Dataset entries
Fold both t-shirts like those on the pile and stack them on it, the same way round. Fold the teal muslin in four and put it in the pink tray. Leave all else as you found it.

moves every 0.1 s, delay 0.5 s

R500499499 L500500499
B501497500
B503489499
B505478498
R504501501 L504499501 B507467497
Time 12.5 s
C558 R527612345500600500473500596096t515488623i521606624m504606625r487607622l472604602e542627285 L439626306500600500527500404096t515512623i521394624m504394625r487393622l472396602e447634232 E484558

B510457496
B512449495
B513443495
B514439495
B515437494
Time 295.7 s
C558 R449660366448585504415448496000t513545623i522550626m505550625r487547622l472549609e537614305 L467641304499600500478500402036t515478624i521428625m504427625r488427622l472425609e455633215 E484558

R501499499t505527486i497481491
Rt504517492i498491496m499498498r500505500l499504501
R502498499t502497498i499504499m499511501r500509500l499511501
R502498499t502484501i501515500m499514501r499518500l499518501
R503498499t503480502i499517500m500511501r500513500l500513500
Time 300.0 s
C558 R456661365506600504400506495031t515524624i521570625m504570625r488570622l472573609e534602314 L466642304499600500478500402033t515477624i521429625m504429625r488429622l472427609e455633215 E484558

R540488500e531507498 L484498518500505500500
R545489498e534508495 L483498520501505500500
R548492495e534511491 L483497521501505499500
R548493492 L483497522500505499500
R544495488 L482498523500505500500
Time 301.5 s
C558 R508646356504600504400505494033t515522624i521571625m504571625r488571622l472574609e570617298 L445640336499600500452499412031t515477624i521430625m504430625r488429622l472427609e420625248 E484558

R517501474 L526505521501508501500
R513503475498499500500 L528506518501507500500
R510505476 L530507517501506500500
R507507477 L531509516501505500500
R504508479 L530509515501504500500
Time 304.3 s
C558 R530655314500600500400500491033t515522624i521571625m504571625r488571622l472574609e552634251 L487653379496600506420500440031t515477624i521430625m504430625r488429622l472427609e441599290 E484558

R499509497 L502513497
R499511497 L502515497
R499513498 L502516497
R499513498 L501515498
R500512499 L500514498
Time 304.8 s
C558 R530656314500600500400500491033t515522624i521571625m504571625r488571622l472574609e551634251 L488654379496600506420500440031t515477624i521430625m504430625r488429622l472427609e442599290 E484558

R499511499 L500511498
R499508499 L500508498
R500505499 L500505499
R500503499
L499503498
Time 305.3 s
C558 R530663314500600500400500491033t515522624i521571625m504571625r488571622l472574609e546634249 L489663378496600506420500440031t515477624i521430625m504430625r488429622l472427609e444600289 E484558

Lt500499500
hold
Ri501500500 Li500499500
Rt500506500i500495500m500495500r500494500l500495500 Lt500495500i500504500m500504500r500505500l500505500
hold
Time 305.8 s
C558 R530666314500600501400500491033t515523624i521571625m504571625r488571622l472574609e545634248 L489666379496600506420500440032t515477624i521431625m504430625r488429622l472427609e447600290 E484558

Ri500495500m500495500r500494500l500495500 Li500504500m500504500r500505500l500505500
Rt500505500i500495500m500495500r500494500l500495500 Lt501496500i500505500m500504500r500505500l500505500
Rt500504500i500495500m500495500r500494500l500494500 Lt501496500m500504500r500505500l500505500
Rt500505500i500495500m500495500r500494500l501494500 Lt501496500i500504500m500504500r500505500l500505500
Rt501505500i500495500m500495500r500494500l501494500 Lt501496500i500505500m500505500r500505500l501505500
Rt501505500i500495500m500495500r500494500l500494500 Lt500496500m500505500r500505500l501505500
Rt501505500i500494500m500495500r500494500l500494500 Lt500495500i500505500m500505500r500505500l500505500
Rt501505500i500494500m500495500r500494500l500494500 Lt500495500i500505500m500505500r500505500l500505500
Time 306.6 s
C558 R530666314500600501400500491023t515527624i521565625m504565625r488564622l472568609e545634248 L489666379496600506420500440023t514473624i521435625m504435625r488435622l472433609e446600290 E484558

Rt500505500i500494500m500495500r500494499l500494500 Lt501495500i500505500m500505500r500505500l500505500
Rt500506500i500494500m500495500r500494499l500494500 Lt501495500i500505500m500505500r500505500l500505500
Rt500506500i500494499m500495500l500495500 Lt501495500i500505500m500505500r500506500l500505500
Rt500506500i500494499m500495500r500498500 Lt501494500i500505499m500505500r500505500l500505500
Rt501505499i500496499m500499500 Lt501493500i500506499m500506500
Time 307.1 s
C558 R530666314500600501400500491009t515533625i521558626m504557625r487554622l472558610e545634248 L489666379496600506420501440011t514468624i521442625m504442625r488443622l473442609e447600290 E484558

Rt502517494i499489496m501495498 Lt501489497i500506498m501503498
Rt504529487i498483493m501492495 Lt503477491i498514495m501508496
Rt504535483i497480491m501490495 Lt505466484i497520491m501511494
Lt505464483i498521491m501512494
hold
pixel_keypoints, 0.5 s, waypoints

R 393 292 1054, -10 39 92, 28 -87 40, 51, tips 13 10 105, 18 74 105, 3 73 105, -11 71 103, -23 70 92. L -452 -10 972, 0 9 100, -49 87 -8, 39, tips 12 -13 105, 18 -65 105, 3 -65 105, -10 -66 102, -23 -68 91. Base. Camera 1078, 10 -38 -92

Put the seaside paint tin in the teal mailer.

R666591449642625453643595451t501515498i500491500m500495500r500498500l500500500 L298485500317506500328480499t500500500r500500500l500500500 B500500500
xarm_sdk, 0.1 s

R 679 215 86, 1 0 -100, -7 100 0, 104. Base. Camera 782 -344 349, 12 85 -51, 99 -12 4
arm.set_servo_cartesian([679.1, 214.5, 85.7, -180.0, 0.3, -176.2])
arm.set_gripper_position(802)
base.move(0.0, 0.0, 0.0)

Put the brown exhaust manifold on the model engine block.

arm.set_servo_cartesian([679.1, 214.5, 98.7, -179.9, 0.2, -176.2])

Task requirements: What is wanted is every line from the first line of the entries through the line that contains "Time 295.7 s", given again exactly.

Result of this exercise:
Fold both t-shirts like those on the pile and stack them on it, the same way round. Fold the teal muslin in four and put it in the pink tray. Leave all else as you found it.

moves every 0.1 s, delay 0.5 s

R500499499 L500500499
B501497500
B503489499
B505478498
R504501501 L504499501 B507467497
Time 12.5 s
C558 R527612345500600500473500596096t515488623i521606624m504606625r487607622l472604602e542627285 L439626306500600500527500404096t515512623i521394624m504394625r487393622l472396602e447634232 E484558

B510457496
B512449495
B513443495
B514439495
B515437494
Time 295.7 s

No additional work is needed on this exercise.